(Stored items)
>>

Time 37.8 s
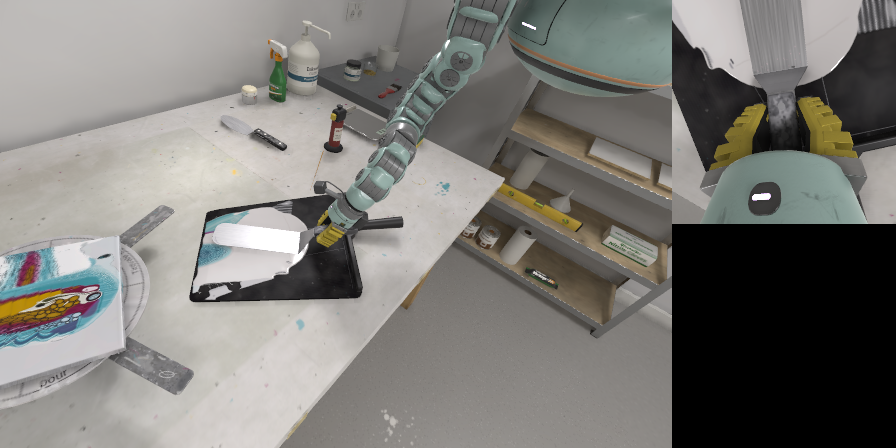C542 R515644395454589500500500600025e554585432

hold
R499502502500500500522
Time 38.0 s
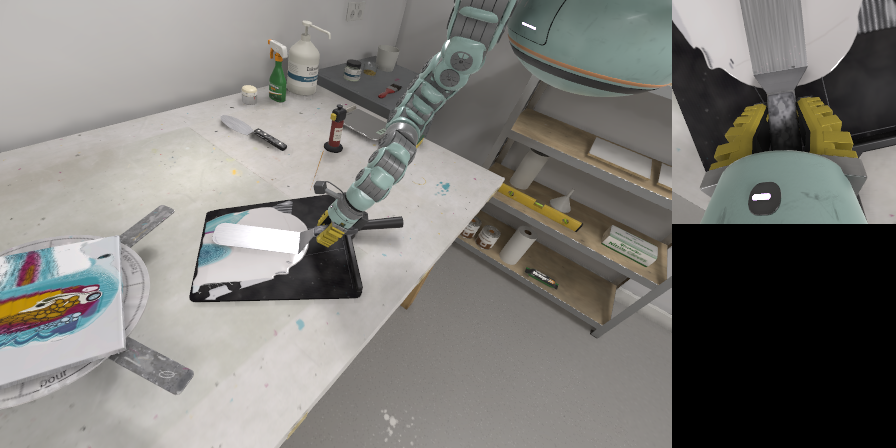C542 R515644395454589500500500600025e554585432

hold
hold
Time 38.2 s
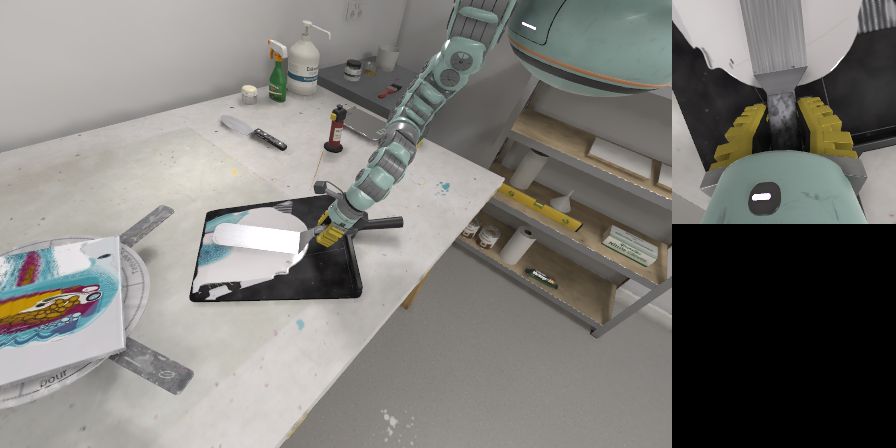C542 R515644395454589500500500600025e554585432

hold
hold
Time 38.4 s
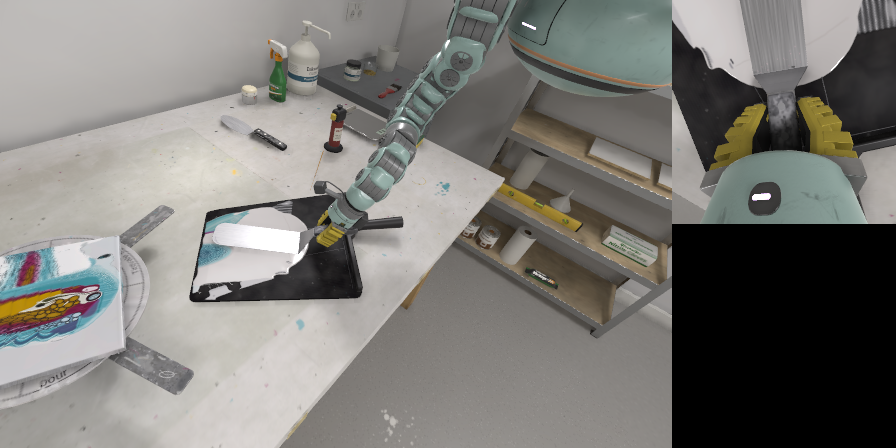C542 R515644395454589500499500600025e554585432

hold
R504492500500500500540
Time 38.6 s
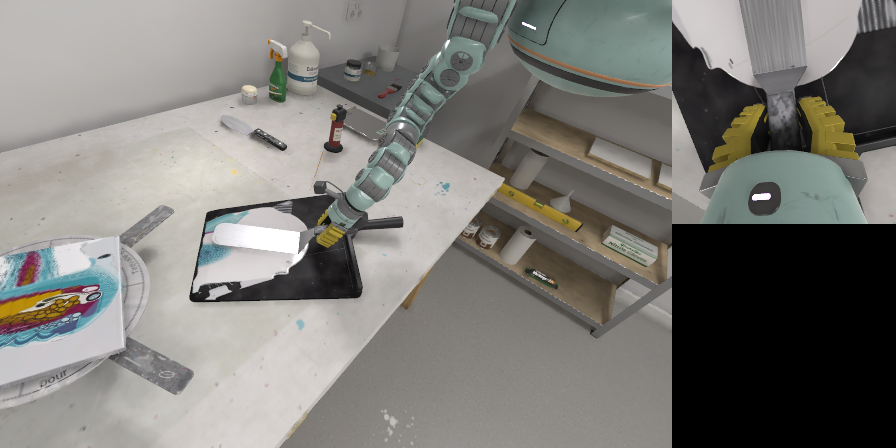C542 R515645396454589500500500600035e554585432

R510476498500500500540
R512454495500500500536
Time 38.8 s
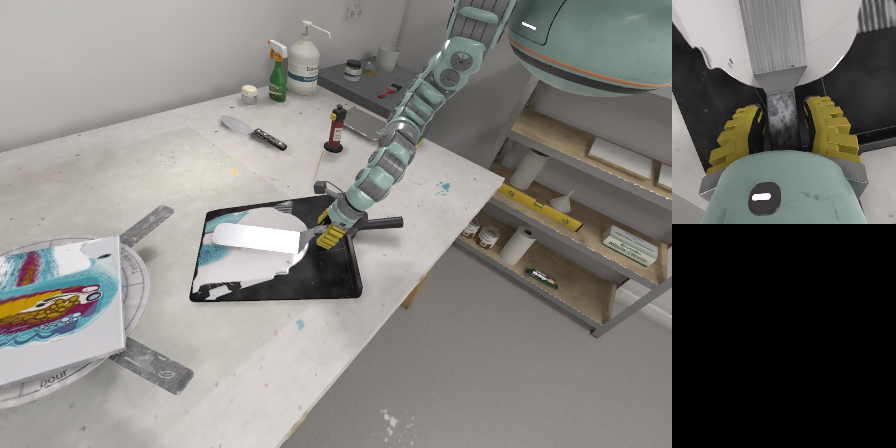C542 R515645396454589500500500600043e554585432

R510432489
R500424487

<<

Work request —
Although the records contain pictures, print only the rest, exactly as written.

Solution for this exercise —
Time 37.8 s
C542 R515644395454589500500500600025e554585432

hold
R499502502500500500522
Time 38.0 s
C542 R515644395454589500500500600025e554585432

hold
hold
Time 38.2 s
C542 R515644395454589500500500600025e554585432

hold
hold
Time 38.4 s
C542 R515644395454589500499500600025e554585432

hold
R504492500500500500540
Time 38.6 s
C542 R515645396454589500500500600035e554585432

R510476498500500500540
R512454495500500500536
Time 38.8 s
C542 R515645396454589500500500600043e554585432

R510432489
R500424487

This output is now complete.